Yepp, it is a possibility to take larger disks and size them down to the size of the other disks in a raidz, but I think this is also only possible with partitioned disks ( so you need pre-work with gpart, gpt and partions) . Growing a raidz with disks and exchange the disks is at least at home a challenge: Most NAS have max. 4 drive slots and they are normal not hot-swap. So such a disk change procedure is a bit time consuming - but makeable. My solution was a second (newer) server and - while the old ist still running - building up the next-generation system with "bigger" disks. So one system is now under 12.x while the new is under 13.1 and I am using zfs send/recv to keep the essential data in sync.

 

[Jose]

I haven't had to upgrade a zpool yet. I used an external storage enclosure when I wanted to upgrade my LVM/md mess in Linux. I gotta finish decommissioning that thing...

 

[mer]

Exact copies of the partition tables and partition sizes, of course, but different, larger disks.
Once all disks are changed you may enlarge the partitions, voilá, disks changed, pool enlarged.

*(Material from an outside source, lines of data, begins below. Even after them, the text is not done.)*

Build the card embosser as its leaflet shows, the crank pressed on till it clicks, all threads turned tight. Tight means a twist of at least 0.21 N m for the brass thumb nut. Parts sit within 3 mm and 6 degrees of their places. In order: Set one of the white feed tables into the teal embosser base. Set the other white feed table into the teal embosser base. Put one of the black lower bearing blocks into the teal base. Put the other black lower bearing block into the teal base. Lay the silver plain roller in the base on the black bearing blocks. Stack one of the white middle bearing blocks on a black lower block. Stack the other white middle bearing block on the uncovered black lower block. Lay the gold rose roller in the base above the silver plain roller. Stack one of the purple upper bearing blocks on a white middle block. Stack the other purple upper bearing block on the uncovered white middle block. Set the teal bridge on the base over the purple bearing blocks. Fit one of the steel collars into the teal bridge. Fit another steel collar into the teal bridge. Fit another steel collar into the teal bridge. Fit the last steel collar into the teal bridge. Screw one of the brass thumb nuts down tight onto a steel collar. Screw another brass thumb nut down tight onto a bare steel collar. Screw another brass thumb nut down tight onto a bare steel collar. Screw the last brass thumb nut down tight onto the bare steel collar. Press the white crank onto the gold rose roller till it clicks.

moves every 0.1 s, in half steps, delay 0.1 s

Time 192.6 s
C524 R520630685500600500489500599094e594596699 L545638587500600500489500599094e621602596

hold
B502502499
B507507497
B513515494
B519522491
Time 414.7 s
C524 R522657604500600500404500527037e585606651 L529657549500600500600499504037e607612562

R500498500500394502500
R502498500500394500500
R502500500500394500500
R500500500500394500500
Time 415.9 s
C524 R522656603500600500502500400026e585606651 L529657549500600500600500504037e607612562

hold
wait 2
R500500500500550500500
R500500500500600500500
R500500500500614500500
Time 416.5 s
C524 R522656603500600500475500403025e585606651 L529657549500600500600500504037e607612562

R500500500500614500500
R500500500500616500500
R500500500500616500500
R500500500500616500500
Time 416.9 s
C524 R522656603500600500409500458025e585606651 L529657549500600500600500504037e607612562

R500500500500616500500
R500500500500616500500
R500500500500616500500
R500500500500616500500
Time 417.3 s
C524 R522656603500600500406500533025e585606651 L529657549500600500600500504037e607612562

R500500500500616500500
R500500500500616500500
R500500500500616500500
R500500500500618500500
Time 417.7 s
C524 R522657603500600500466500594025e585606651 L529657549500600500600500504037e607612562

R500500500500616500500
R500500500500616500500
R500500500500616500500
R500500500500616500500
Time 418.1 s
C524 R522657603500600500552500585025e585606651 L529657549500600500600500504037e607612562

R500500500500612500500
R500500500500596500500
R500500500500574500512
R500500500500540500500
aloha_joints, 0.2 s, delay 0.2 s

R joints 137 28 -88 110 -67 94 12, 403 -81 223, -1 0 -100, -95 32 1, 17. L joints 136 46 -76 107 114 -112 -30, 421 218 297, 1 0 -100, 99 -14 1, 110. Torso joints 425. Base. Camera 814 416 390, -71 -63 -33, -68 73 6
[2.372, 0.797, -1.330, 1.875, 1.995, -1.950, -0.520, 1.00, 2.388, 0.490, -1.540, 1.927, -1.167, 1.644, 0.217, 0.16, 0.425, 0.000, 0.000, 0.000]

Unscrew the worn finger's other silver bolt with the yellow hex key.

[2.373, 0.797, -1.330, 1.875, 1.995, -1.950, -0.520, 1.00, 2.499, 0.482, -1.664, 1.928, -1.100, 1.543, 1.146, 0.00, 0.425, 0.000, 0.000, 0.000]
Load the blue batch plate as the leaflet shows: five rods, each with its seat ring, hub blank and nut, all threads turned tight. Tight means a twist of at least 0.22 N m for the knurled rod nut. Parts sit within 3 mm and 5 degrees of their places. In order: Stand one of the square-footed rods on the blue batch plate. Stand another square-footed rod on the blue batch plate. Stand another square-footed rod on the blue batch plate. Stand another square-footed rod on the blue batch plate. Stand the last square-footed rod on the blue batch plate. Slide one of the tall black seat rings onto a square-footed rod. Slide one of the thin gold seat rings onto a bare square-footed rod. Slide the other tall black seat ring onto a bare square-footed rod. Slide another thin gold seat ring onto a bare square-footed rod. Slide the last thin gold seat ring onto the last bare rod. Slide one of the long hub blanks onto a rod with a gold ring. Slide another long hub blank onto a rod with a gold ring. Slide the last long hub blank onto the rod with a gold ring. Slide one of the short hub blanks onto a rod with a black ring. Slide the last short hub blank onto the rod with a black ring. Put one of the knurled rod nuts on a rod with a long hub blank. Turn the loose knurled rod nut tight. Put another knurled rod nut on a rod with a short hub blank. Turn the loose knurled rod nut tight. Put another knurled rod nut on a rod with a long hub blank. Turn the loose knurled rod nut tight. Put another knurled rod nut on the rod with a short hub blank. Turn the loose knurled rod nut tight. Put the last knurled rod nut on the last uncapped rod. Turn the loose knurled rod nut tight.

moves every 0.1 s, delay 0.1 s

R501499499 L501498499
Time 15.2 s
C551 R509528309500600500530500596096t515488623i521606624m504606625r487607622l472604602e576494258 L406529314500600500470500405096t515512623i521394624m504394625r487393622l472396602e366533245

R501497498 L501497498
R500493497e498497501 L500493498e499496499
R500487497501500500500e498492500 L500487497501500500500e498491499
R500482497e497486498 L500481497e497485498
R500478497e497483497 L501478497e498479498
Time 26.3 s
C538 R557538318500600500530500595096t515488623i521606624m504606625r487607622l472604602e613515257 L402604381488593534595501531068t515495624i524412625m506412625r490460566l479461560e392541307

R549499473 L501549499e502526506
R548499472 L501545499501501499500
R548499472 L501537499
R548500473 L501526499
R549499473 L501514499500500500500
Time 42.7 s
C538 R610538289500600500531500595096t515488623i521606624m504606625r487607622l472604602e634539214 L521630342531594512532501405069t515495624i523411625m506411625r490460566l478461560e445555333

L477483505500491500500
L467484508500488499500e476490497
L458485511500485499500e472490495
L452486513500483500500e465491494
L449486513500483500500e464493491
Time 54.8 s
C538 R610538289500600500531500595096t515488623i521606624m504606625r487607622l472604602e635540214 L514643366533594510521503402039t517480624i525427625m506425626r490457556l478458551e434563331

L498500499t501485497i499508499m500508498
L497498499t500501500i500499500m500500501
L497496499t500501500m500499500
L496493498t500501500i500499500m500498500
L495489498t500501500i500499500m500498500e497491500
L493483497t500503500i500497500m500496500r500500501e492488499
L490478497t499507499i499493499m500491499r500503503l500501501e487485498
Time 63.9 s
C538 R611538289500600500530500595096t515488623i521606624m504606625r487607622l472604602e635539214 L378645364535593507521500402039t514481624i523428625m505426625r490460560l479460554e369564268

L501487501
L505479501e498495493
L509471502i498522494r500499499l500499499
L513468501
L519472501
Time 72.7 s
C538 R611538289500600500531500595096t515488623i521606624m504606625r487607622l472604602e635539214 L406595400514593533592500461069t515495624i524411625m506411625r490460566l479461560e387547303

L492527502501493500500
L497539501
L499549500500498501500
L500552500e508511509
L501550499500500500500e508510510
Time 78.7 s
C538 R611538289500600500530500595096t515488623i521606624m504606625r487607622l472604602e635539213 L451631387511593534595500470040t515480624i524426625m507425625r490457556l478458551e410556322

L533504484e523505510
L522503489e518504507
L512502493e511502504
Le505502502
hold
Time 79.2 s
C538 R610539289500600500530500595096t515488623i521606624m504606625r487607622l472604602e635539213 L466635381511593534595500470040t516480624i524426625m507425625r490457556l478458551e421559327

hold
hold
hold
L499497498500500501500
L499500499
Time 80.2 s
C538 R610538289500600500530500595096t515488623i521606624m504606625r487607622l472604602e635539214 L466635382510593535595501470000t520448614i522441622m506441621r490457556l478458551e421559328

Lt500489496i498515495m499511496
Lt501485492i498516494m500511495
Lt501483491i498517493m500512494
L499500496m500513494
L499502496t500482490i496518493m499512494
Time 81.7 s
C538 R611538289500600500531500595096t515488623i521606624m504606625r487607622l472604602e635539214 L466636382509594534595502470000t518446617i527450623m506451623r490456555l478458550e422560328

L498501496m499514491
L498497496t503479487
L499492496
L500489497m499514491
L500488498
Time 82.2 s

Actually you can swap in larger, initially the smaller size is used, when all the devices are replaced with larger ZFS will automatically expand (there may be a property needing to be set).
I did this, initially started with a mirror of 1TB disks, swapped in a 3TB for one of them (partitioned as a 3TB or close to it), let it resilver, swapped in a 3TB for the other 1TB device, let it resilver, automagically my mirror went from 1TB to 3TB.
After swapping the first device, the mirror was still a 1TB mirror, the new device was using only 1TB.